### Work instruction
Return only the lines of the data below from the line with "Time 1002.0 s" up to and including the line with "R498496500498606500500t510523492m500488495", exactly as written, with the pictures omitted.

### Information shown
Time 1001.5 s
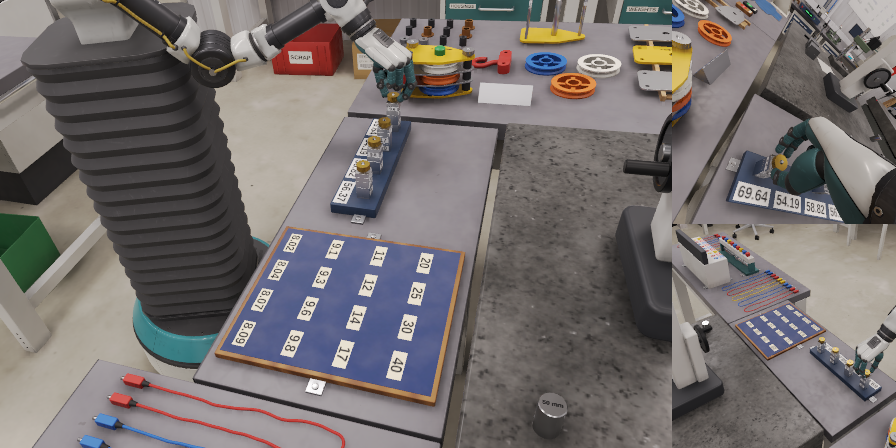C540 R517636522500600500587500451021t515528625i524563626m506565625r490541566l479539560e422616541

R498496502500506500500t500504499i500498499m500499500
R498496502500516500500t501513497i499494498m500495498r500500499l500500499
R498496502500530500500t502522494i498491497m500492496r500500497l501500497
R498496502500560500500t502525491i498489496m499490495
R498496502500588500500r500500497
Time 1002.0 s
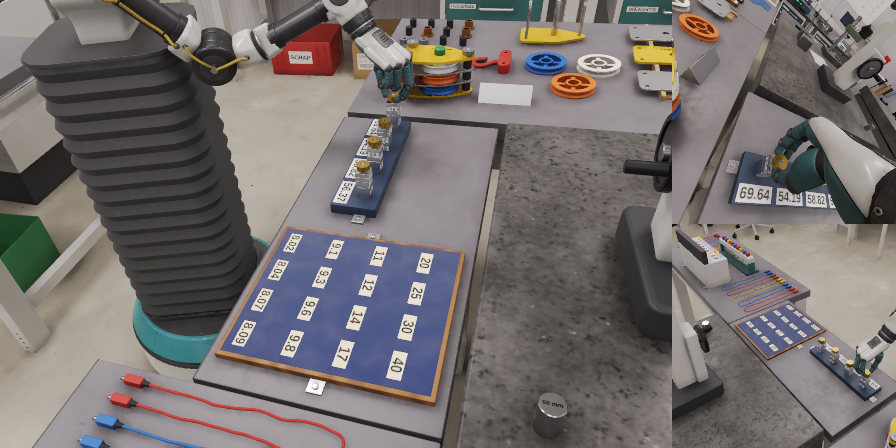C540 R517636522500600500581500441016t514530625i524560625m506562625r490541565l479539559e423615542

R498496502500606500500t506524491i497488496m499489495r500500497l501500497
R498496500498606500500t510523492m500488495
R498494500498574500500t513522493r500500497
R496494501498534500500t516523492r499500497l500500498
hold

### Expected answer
Time 1002.0 s
C540 R517636522500600500581500441016t514530625i524560625m506562625r490541565l479539559e423615542

R498496502500606500500t506524491i497488496m499489495r500500497l501500497
R498496500498606500500t510523492m500488495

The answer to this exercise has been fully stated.